Given that the elements of a 2×2 symmetric matrix are real, show that

  (i)     the eigenvalues are real;

  (ii)     the eigenvectors are orthogonal if the eigenvalues are distinct.

[11]
a.

The matrix \boldsymbol{A} is given by\boldsymbol{A} = \left( {\begin{array}{*{20}{c}} {11}&{\sqrt 3 }\\ {\sqrt 3 }&9 \end{array}} \right) .Find the eigenvalues and eigenvectors of \boldsymbol{A}.

[7]
b.

The ellipse E has equation {{\boldsymbol{X}}^T}{\boldsymbol{AX}} = 24 where \boldsymbol{X} = \left( \begin{array}{l} x\\ y \end{array} \right) and \boldsymbol{A} is as defined in part (b).

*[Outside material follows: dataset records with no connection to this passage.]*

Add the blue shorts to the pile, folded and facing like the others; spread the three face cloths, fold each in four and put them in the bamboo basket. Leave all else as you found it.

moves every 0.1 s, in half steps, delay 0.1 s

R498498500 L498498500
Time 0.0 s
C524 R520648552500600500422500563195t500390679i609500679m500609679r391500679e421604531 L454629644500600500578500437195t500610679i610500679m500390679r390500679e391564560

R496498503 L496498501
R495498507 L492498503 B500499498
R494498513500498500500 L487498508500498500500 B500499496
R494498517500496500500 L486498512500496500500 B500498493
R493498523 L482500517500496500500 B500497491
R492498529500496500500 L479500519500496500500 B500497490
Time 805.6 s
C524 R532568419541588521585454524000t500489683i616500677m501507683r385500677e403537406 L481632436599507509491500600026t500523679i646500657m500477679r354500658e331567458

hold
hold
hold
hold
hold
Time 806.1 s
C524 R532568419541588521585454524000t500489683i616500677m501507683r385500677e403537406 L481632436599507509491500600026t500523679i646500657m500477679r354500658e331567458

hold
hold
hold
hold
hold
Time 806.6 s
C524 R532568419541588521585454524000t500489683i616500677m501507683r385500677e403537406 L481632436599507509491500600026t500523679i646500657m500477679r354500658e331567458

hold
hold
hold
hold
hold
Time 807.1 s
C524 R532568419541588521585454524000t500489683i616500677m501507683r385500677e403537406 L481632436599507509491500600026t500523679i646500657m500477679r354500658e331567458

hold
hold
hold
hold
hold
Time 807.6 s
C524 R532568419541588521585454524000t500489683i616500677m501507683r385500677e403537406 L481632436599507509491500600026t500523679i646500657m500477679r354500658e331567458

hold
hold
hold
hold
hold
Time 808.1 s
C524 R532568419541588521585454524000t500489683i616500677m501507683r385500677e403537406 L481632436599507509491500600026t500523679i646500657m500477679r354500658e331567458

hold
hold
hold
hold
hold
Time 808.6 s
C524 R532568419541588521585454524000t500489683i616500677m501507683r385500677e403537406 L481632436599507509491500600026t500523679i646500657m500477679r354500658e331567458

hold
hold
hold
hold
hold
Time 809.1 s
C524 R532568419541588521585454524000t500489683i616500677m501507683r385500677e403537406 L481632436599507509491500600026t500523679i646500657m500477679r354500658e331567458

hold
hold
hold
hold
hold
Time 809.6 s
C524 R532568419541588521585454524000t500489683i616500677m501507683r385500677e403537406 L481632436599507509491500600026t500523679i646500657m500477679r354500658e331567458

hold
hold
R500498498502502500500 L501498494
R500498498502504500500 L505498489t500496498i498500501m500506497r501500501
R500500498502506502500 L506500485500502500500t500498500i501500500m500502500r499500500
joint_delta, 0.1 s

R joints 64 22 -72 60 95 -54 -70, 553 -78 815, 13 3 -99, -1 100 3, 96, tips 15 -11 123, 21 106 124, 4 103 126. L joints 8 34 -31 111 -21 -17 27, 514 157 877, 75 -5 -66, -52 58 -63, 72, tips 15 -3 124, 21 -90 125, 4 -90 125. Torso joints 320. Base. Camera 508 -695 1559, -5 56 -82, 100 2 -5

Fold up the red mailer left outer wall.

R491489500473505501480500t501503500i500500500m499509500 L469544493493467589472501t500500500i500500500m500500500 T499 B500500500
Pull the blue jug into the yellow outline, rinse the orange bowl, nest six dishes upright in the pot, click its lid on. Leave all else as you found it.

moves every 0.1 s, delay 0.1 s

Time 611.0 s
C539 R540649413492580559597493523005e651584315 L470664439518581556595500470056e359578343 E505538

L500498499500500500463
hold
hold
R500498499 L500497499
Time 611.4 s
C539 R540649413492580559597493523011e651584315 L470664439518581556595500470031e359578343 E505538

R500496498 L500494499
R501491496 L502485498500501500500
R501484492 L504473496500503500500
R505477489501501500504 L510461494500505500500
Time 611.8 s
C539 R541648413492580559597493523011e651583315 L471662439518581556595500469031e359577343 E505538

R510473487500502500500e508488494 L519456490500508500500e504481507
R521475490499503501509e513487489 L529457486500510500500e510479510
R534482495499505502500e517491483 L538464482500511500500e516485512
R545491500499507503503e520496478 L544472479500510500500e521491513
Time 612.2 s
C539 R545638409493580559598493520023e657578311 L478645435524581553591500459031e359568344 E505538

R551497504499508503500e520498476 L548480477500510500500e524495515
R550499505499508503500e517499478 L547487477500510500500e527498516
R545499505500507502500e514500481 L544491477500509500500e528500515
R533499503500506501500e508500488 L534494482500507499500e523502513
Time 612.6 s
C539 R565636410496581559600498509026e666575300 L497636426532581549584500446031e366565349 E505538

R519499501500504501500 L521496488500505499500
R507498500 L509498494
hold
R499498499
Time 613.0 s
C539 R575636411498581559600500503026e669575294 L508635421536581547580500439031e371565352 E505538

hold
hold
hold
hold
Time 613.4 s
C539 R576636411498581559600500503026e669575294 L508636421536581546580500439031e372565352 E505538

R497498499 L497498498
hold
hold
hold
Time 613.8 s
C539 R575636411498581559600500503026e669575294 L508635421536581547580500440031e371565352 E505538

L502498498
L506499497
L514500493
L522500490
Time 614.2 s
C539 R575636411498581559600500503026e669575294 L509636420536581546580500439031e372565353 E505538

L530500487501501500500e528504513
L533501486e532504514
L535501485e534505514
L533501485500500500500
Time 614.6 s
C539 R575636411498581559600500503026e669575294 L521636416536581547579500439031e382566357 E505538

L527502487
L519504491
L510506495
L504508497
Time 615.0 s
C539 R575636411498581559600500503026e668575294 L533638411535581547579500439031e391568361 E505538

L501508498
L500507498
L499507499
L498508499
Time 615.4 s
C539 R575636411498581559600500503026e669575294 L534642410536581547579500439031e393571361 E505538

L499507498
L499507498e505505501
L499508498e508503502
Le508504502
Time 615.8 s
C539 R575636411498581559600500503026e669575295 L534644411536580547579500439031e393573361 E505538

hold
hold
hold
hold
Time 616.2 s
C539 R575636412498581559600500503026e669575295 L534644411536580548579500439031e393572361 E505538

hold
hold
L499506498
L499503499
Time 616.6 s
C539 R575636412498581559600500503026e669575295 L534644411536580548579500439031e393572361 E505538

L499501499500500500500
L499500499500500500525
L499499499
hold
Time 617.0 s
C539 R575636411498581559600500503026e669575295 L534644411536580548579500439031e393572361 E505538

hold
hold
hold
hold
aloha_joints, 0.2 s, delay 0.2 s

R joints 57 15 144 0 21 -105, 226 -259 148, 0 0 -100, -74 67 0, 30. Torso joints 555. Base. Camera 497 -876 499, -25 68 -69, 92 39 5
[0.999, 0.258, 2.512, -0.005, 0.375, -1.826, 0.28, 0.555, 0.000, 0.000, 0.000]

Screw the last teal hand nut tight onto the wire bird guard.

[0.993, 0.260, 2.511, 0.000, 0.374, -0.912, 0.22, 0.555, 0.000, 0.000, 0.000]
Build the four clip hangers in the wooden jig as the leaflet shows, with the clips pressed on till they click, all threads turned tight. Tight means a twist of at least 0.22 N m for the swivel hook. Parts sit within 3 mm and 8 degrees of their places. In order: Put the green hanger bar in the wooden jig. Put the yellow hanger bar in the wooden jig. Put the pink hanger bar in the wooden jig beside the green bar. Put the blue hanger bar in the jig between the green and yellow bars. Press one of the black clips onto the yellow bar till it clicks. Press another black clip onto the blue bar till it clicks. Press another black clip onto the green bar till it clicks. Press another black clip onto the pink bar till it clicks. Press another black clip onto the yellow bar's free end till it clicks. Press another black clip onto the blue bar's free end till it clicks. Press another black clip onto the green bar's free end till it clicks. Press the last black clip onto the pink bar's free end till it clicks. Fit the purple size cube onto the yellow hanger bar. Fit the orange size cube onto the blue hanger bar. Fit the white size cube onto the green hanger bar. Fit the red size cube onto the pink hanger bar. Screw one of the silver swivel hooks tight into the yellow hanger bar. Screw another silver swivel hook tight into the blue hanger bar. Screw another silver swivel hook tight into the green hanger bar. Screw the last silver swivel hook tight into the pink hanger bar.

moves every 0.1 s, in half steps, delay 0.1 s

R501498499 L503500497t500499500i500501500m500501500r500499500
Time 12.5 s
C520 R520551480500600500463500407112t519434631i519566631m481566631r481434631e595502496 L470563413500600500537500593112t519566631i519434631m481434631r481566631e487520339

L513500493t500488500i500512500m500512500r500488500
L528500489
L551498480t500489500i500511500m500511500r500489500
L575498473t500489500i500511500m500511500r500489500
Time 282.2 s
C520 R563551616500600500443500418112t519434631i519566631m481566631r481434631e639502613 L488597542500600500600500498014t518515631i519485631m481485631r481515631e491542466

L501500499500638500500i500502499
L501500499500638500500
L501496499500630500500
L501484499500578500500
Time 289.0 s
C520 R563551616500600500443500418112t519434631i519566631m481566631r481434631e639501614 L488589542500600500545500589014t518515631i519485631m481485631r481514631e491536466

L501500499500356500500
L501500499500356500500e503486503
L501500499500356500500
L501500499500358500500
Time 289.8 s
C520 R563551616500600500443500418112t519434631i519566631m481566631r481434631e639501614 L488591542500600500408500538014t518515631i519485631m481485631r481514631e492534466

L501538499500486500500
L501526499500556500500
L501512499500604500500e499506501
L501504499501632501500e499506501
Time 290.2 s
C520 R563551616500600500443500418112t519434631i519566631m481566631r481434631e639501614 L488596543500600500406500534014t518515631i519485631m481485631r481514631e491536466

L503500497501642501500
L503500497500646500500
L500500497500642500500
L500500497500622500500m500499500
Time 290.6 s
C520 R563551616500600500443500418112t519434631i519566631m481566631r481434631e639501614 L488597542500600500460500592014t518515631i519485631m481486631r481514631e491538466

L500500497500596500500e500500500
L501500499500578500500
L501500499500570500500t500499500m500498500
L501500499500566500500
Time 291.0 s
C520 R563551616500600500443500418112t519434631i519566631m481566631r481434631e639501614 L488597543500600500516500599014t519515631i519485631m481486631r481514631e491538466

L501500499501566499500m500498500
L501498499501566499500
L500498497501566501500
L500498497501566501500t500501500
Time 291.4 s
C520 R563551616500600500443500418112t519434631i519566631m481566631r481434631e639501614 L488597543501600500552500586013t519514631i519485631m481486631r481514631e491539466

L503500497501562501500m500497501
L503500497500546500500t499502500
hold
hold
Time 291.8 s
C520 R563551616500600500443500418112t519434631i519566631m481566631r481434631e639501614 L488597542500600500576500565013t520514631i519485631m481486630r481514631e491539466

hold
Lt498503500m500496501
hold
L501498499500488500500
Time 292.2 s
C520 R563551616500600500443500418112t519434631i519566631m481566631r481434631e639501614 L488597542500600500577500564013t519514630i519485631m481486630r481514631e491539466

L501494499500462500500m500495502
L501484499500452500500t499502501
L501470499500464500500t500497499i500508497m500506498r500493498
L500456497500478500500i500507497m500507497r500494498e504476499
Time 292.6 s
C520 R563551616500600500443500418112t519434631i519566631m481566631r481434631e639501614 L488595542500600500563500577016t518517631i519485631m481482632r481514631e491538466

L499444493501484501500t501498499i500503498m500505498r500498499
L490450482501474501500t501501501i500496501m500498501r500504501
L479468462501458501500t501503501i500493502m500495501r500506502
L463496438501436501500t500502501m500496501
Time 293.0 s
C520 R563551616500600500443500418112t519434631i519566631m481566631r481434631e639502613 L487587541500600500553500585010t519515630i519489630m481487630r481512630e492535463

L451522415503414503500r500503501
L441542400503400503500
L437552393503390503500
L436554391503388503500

   (i)     Show that E can be rotated about the origin onto the ellipse E' having equation 2{x^2} + 3{y^2} = 6 .

   (ii)     Find the acute angle through which E has to be rotated to coincide with E' .

[7]
c.

Markscheme

(i)     let \boldsymbol{M} = \left( {\begin{array}{*{20}{c}} a&b\\ b&c \end{array}} \right)     (M1)

the eigenvalues satisfy

\det (\boldsymbol{M} - \lambda \boldsymbol{I}) = 0     (M1)

(a - \lambda )(c - \lambda ) - {b^2} = 0     (A1)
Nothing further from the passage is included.